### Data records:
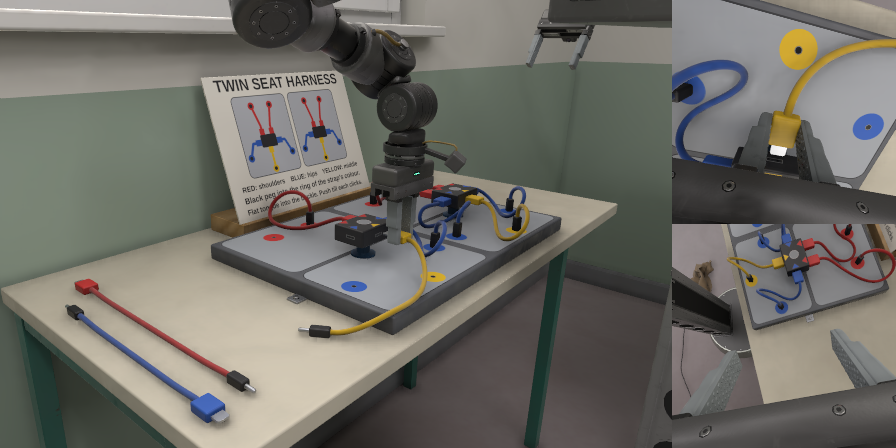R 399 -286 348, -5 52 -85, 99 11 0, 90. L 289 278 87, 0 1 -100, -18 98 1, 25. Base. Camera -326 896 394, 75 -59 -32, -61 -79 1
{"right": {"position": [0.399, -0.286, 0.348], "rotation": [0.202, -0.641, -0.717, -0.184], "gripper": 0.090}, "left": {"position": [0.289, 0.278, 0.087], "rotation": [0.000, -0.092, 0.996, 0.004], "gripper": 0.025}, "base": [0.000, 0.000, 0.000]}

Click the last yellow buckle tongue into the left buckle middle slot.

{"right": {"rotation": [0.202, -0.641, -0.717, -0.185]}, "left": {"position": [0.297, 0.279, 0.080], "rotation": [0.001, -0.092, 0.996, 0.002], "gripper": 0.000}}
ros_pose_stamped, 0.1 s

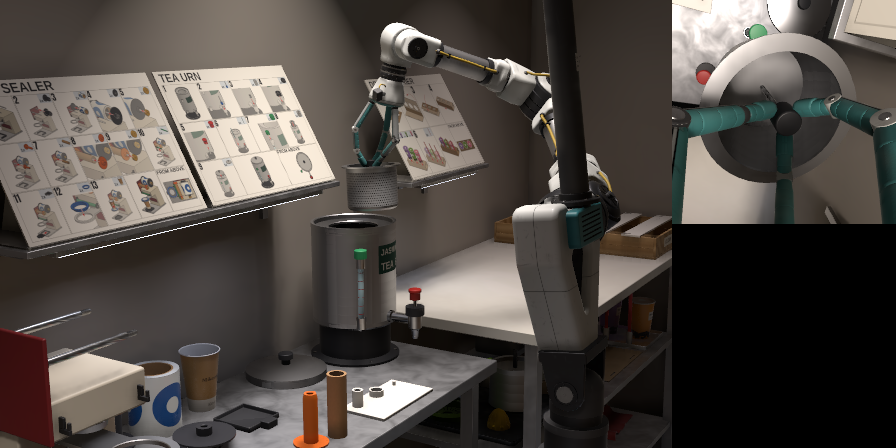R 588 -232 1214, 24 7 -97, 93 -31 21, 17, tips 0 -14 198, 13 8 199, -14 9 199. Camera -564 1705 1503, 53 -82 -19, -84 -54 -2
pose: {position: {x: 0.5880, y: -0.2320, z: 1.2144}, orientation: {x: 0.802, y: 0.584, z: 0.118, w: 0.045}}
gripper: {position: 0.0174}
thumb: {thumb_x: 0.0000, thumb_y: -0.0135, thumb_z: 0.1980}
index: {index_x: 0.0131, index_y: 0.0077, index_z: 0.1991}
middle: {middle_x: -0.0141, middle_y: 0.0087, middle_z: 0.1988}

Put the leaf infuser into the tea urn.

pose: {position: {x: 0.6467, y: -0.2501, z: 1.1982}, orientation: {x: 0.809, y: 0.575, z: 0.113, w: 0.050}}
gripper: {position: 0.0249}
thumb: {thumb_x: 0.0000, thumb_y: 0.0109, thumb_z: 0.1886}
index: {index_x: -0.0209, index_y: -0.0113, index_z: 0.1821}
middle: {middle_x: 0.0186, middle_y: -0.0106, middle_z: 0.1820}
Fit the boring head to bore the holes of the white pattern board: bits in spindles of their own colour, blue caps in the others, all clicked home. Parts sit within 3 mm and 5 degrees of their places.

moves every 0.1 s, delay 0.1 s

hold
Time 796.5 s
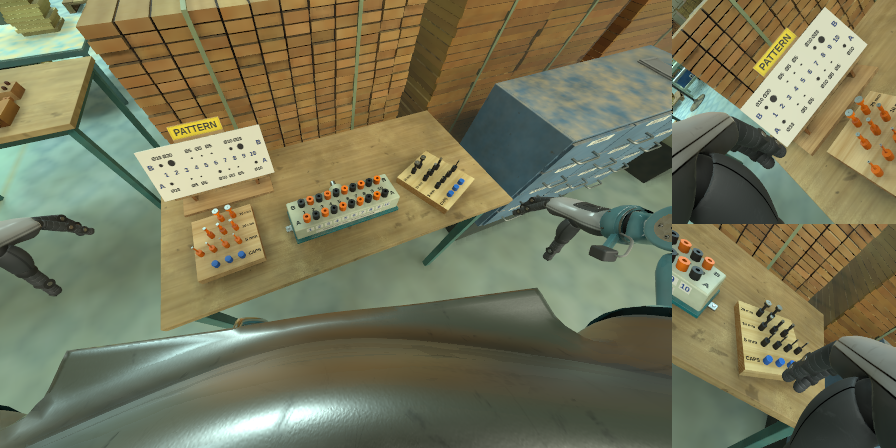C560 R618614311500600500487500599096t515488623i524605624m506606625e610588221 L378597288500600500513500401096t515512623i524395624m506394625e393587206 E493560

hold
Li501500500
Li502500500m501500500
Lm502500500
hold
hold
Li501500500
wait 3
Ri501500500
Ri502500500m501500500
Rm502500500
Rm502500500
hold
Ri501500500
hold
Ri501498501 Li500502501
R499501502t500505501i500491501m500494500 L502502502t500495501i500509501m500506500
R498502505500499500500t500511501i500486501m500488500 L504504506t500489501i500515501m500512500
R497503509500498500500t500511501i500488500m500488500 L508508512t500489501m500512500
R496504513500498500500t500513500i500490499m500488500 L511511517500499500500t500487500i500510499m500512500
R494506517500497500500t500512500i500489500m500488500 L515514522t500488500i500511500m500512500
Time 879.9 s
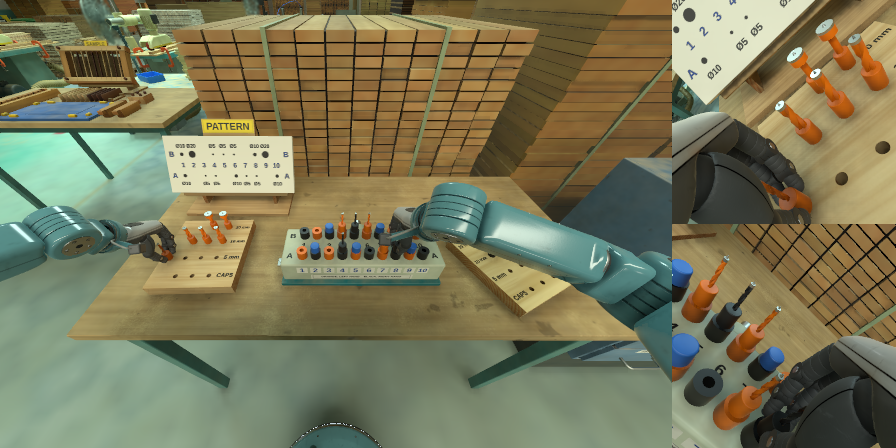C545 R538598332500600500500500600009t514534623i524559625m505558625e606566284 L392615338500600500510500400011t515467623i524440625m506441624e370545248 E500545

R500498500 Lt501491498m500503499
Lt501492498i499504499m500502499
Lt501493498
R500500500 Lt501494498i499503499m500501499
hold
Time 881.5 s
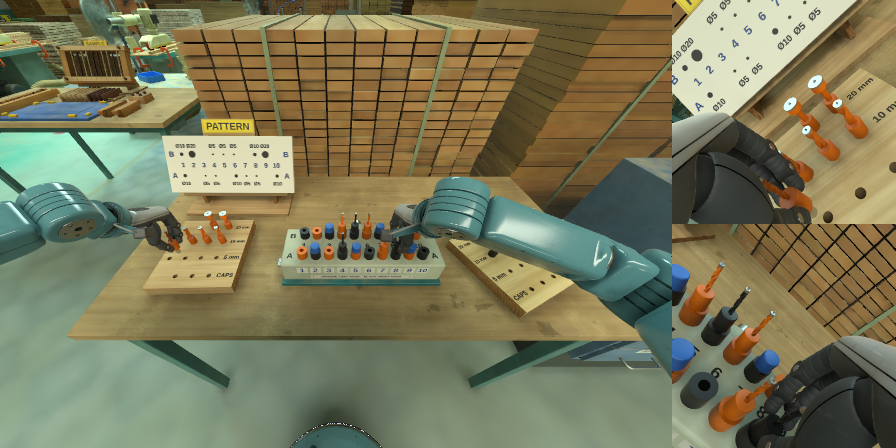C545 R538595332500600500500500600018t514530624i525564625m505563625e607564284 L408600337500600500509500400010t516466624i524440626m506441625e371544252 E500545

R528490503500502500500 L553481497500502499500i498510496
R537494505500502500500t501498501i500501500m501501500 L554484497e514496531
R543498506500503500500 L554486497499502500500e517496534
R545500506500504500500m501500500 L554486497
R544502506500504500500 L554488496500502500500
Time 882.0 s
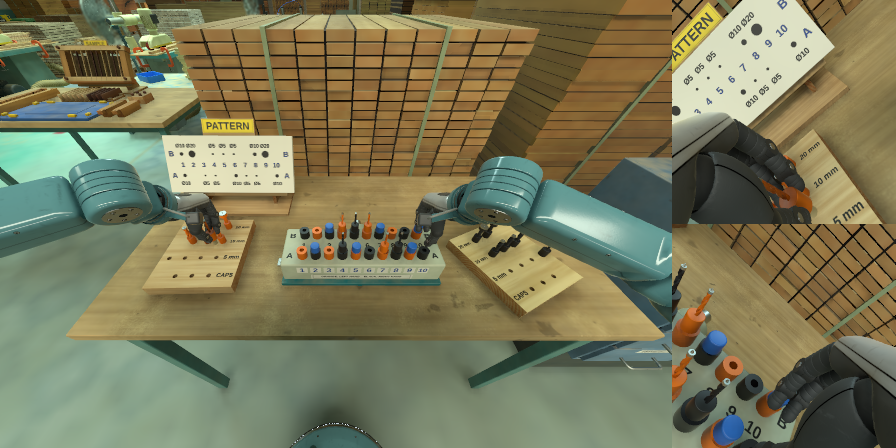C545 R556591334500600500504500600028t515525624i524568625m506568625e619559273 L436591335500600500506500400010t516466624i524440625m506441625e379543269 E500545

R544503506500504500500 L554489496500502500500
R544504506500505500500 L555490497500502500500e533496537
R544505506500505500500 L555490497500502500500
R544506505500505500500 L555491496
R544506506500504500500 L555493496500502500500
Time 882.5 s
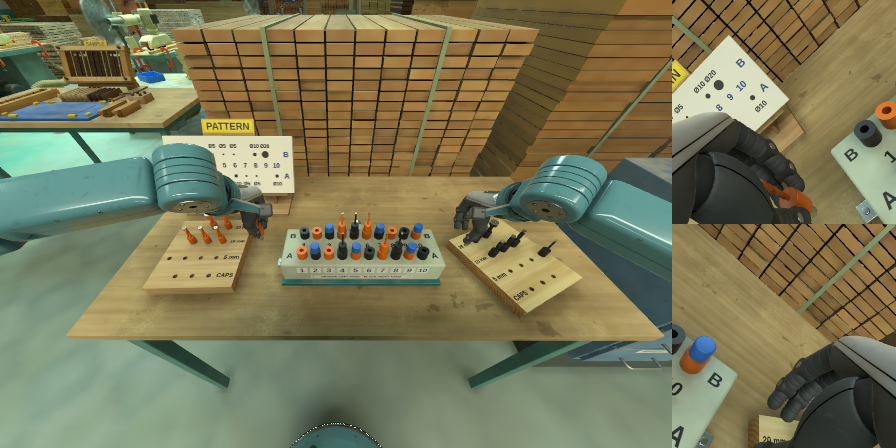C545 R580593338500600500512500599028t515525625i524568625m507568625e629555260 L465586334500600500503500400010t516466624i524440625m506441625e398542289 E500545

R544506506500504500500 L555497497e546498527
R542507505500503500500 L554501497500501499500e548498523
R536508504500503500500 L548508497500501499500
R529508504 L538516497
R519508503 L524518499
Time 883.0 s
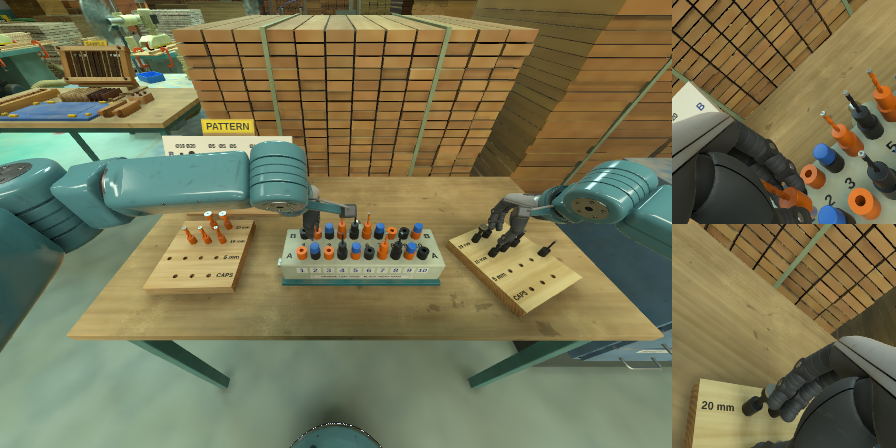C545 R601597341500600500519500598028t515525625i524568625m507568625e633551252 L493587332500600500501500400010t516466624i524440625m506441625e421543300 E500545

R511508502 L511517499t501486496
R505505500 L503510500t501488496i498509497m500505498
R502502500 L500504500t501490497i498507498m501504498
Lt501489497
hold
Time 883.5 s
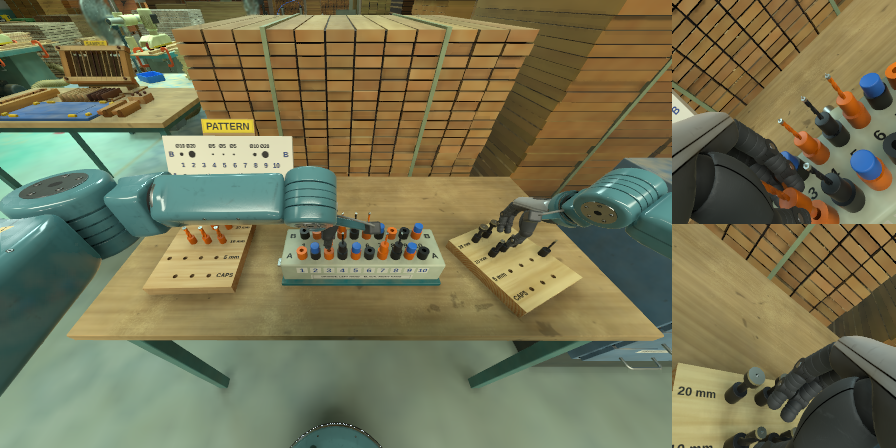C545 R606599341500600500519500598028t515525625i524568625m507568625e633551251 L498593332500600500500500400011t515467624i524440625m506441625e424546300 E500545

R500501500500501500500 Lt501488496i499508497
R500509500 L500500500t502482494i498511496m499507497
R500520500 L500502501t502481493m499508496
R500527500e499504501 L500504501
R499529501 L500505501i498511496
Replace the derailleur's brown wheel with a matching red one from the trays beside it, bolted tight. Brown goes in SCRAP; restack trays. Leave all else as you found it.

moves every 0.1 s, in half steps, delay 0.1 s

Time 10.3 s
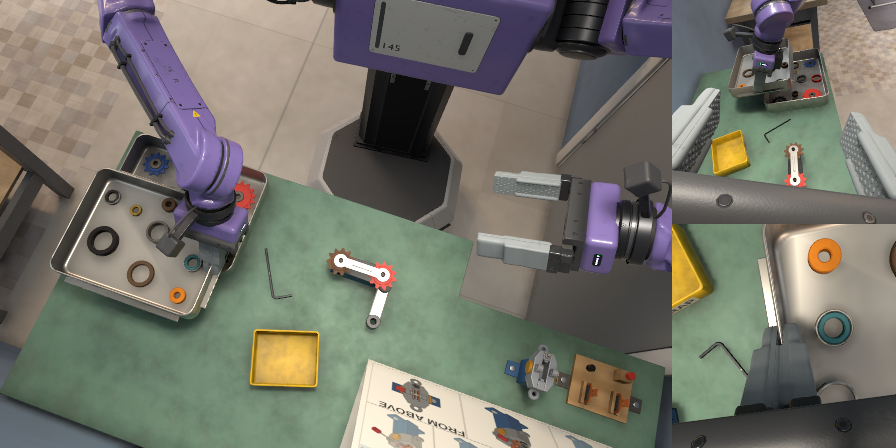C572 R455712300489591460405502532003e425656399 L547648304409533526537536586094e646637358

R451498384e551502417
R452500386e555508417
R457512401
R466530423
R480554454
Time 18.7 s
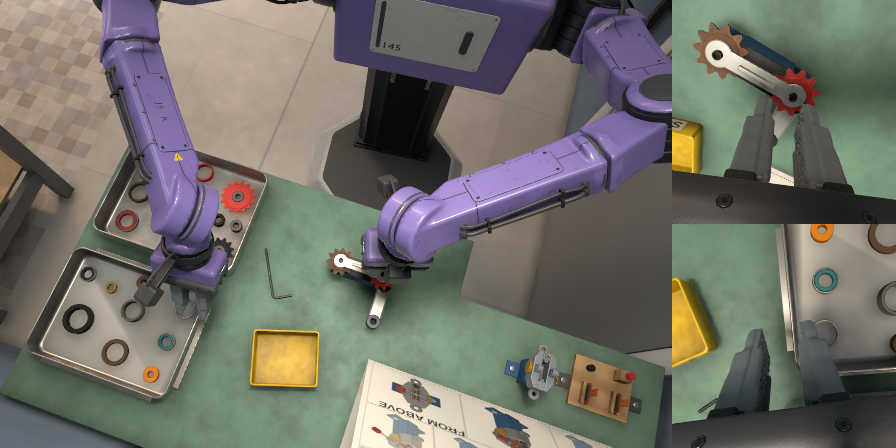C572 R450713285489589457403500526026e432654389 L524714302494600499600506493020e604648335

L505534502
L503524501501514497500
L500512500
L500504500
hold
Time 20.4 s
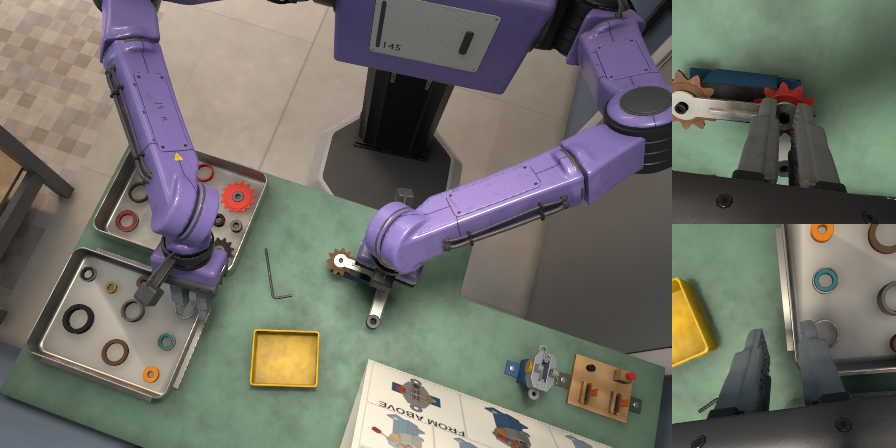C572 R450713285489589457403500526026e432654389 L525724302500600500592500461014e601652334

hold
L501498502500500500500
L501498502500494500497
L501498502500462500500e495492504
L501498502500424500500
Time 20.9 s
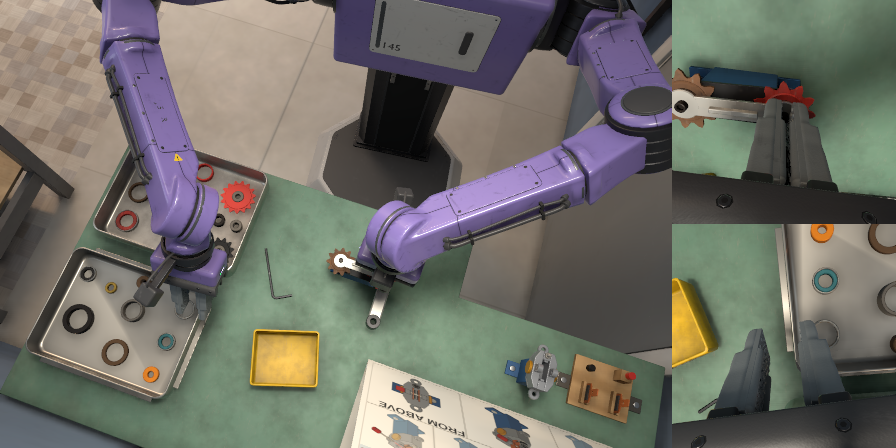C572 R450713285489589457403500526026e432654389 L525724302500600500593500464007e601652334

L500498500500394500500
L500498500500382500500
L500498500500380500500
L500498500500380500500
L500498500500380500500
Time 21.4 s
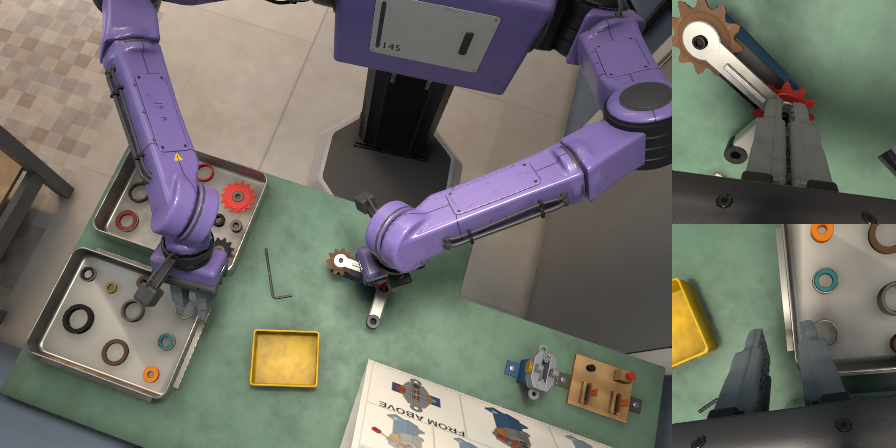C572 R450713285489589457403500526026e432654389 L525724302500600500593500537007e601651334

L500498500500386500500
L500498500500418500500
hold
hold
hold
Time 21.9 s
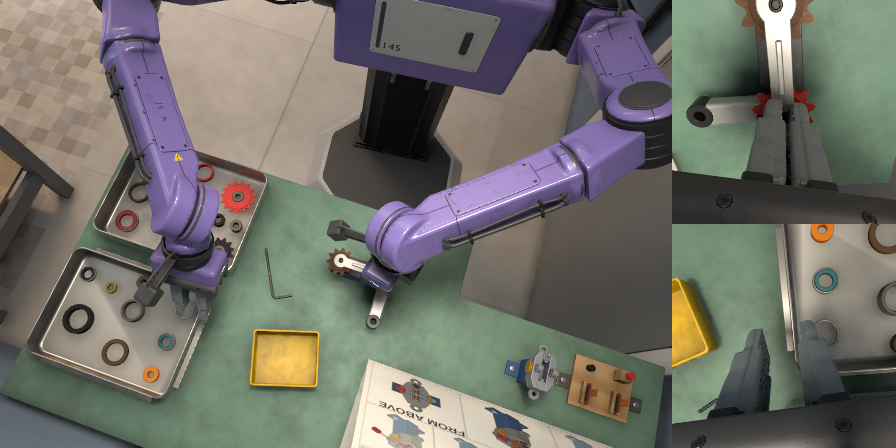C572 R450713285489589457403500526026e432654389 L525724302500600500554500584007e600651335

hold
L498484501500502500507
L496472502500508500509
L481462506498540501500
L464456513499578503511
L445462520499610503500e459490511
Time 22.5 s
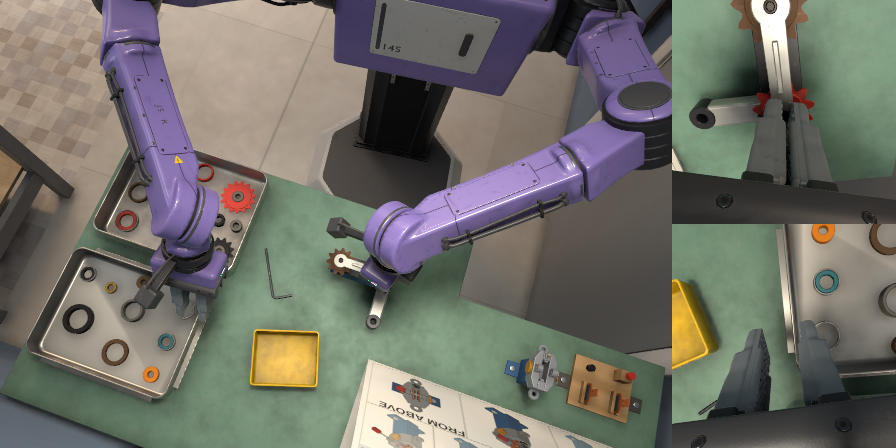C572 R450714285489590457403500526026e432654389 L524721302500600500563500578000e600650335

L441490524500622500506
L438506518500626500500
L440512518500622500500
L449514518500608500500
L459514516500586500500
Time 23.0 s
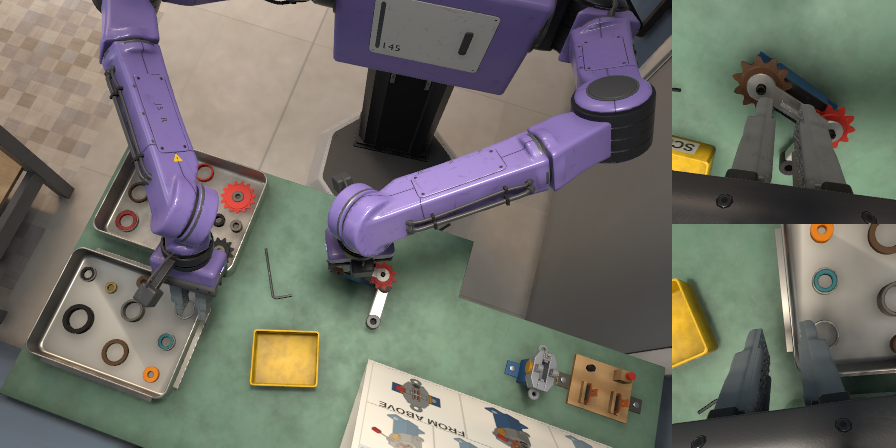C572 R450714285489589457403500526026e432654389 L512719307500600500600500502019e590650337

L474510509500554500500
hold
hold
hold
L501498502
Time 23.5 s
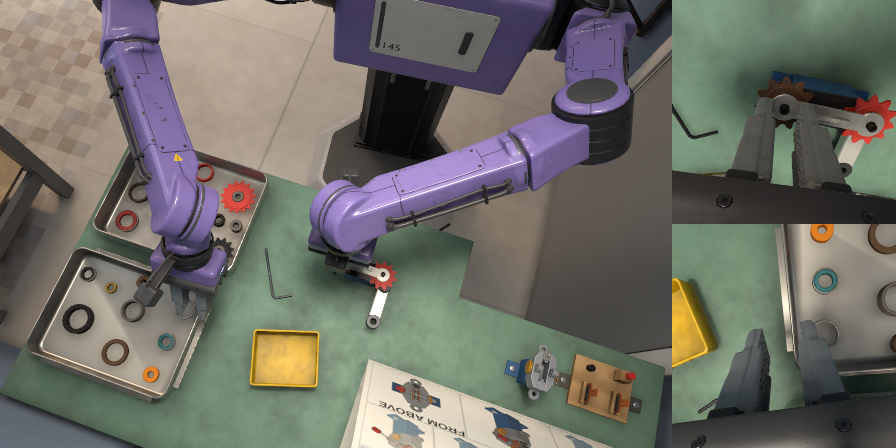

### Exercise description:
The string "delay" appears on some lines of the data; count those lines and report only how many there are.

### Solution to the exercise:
2